The mixed refrigerant cycle shown in FIG. 1 that is used to provide refrigeration to the main heat exchanger 102 is a largely conventional single mixed refrigerant (SMR) cycle, and will therefore only briefly be described. Warmed mixed refrigerant 151 exiting the warm end of the main heat exchanger 102 is compressed in compressor 152, cooled in aftercooler 153 and separated in a phase separator 154 into a liquid stream 155 and a vapor stream. The vapor stream is further compressed in compressor 156, cooled in aftercooler 157 and separated in phase separator 158 into a liquid stream 159 and vapor stream 160. All of the aftercoolers typically use an ambient temperature fluid, such as for example air or water, as coolant.
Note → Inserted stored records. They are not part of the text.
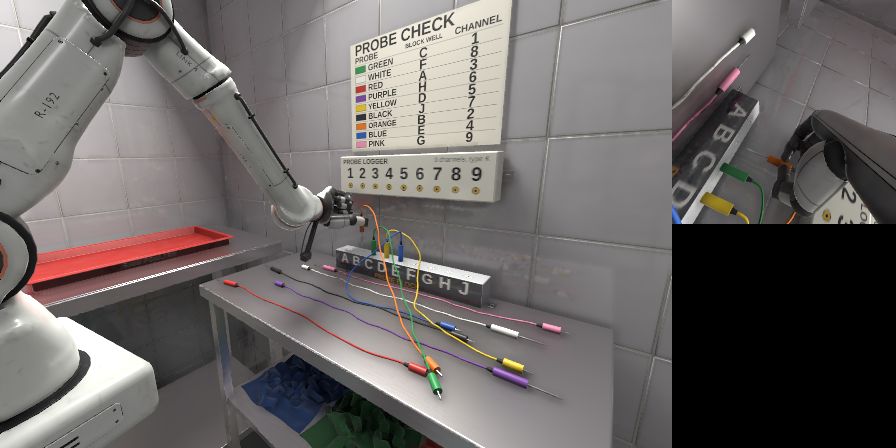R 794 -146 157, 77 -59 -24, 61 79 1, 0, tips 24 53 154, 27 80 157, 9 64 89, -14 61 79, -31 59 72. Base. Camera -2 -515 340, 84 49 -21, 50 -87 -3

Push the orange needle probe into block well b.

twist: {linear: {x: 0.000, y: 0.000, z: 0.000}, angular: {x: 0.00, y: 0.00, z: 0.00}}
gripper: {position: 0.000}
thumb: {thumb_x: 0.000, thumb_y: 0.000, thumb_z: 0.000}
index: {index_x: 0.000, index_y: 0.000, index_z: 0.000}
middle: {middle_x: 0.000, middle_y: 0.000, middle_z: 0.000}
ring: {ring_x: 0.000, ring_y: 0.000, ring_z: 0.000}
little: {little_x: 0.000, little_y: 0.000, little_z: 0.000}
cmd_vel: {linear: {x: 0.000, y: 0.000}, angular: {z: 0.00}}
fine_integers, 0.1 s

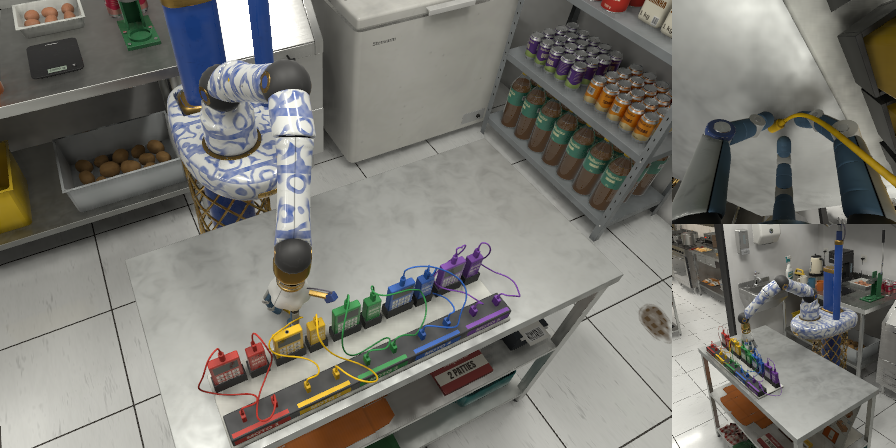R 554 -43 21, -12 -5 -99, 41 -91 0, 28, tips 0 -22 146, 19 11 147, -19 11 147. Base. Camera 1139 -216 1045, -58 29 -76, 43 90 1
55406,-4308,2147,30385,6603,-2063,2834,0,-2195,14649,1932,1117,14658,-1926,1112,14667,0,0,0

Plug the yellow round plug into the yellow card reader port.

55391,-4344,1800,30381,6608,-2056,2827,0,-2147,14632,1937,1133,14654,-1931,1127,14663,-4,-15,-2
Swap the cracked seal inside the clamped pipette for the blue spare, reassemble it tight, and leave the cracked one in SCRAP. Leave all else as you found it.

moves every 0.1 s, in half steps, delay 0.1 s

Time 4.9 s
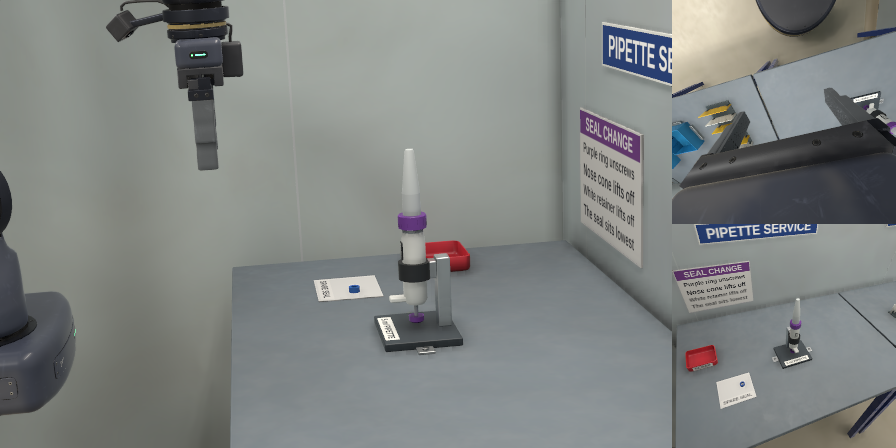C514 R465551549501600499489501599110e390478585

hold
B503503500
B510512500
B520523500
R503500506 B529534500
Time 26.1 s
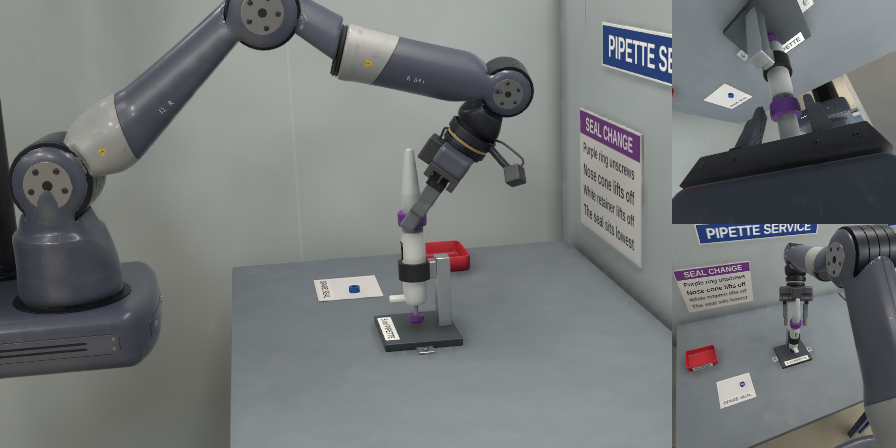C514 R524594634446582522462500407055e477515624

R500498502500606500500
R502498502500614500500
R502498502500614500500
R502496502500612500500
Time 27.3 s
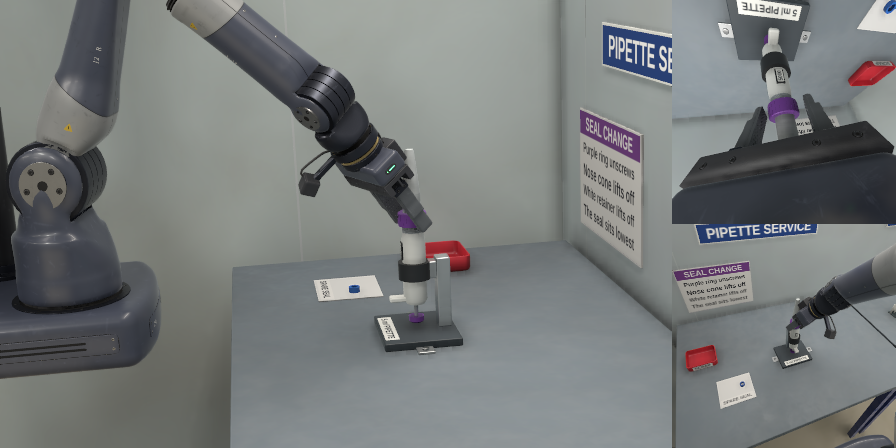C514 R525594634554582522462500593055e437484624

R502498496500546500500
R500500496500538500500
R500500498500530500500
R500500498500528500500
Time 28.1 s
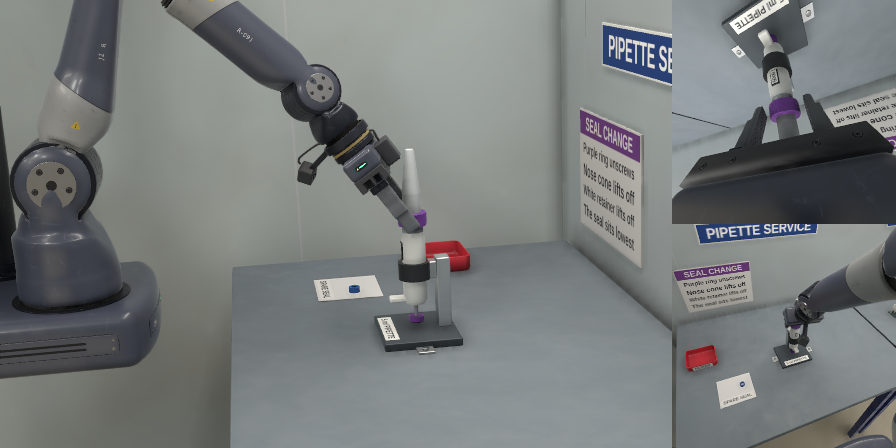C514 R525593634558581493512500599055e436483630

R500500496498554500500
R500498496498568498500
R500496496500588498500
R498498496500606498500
Liquid streams 155 and 159 are passed through and subcooled in the tube side of the warm section 102A of the main heat exchanger 102 before being reduced in pressure through J-T valves and combined to form a cold refrigerant stream 161 that is passed through the shell side of the warm section 102A where it is vaporized and warmed to provide refrigeration to said section. Vapor stream 160 is passed through and cooled and partly liquefied in the tube side of the warm section 102A of the main heat exchanger 102 and is then separated in phase separator 162 into a vapor stream 164 and liquid stream 163. Liquid stream 163 is passed through and subcooled in the tube side of the middle section 102B of the main heat exchanger 102 before being reduced in pressure through a J-T valve to form cold refrigerant stream 165 which is passed through the shell side of the middle and warm sections 102B and 102A where it is vaporized and warmed to provide refrigeration to said sections (mixing in the shell side of warm section 102A with the refrigerant from stream 161). Vapor stream 164 is passed through and liquefied and subcooled in the middle 102B and cold 102C sections of the main heat exchanger 102, exiting the cold end of the main heat exchanger as cold refrigerant stream 166, a major portion of which is expanded through a J-T valve to provide cold refrigerant stream 167 that is passed through the shell side of the cold, middle and warm sections 102C, 102B and 102A where it is vaporized and warmed to provide refrigeration to said sections (mixing in the shell side of the middle section 102B with the refrigerant from stream 165 and further mixing in the shell side of the warm section 102A with the refrigerant from stream 161).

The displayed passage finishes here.